①Linda Hutcheon, Narcissistic Narrative: The Metafictional Paradox(《自恋的叙事:后设小说的佯谬》)[M],纽约卢立治出版社,1980年版,第1页。
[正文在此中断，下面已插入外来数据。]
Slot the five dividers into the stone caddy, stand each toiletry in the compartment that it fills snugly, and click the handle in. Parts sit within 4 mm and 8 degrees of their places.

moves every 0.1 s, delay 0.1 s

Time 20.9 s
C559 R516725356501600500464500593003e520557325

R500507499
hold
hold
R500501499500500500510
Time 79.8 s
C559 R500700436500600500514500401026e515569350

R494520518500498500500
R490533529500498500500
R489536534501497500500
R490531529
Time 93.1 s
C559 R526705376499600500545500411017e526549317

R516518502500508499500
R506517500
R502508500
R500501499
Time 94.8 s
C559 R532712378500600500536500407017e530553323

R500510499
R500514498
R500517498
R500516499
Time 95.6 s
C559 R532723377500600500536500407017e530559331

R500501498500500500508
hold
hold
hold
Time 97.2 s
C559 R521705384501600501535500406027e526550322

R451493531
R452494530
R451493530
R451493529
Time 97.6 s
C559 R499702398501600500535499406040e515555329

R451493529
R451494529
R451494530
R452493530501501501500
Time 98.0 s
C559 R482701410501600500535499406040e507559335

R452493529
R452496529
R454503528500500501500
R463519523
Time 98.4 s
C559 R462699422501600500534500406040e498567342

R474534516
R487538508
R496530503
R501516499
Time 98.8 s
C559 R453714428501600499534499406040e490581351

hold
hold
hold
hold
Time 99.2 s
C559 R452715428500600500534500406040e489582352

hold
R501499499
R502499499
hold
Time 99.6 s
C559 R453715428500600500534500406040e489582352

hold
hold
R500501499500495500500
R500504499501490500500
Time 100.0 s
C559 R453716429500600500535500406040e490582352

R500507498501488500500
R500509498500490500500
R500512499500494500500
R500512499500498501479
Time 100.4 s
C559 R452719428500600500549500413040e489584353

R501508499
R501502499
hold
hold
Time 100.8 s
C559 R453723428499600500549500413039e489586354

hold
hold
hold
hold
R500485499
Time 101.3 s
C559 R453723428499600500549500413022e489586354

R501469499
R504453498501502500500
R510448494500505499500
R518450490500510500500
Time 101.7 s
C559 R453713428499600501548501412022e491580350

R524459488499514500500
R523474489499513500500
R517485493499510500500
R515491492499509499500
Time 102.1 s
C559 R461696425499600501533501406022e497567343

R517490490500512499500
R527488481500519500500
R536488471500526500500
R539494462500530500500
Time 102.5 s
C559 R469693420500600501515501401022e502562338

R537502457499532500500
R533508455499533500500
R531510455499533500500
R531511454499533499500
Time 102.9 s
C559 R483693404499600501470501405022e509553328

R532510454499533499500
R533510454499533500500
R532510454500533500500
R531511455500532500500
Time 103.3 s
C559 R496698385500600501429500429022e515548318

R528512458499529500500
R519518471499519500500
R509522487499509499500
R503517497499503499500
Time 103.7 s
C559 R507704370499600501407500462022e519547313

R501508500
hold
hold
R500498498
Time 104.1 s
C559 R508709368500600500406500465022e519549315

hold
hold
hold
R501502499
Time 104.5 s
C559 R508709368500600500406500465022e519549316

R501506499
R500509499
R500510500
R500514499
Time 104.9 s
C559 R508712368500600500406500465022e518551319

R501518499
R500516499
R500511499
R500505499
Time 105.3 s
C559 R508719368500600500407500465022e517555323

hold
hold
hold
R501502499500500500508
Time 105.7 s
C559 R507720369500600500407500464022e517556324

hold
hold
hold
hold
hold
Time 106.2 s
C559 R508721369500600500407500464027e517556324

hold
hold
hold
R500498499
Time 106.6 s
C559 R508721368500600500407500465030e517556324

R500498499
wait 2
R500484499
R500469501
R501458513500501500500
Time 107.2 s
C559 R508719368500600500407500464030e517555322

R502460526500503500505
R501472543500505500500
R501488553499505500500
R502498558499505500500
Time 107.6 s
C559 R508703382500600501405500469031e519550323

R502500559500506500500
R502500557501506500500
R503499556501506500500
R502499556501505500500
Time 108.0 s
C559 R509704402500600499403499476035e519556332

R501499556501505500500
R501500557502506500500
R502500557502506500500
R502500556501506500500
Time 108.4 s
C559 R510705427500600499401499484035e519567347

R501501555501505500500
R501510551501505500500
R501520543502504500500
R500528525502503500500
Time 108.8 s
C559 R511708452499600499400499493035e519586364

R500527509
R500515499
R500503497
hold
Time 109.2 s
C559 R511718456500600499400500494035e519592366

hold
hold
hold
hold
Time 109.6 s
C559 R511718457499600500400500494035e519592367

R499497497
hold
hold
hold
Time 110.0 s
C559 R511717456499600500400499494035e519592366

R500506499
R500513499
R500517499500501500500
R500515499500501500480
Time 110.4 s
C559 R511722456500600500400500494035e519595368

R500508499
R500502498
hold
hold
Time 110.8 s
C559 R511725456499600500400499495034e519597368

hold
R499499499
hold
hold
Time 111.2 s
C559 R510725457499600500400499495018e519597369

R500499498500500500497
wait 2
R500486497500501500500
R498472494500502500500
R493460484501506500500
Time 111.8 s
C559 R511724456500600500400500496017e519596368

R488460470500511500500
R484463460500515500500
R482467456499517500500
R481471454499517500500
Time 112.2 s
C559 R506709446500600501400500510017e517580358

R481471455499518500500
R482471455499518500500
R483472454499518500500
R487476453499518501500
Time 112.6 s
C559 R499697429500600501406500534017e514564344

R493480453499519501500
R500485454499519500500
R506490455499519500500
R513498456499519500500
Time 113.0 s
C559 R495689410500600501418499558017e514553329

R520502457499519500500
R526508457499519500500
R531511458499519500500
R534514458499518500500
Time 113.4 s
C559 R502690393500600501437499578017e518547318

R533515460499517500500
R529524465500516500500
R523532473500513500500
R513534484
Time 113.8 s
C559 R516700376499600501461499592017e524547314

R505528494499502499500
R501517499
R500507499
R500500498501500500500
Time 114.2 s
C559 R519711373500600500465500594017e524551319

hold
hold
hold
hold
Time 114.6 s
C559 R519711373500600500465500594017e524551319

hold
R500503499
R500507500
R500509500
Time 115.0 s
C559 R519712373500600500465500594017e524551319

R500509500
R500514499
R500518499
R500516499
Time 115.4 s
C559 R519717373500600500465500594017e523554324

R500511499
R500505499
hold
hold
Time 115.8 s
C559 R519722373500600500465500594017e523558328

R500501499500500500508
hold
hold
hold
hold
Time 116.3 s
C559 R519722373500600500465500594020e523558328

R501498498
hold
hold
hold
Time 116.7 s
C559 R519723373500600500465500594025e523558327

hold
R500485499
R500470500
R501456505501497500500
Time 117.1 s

转引自田晓菲《留白》[M],天津:天津人民出版社,2009年,第215页。
②叶兆言《刻骨铭心》[M],北京:人民文学出版社,2008年版,第29页。
③叶兆言《叶兆言文集·爱情规则》[M],南京:江苏文艺出版社,1994年版,第77-78页。
④叶兆言《一九三七年的爱情·写在后面》[J],《收获》,1996年第4期。
⑤[丹麦]魏安娜(Anne Wedell-Wedellsborg)《余华、追忆与“文革”》[J],王晶晶译,《中国现代文学研究丛刊》,2014年第2期,第98页。
⑥魏绍昌《孽海花资料》[M],上海:上海古籍出版社,1982年版,第130页。
⑦王德威《艳歌行——小说“小说”》[J],《读书》,1998年第1期,第36页。
⑧张爱玲《国语本〈海上花〉译后记》[J],《海上花落》,上海古籍出版社,1995年版,第647页。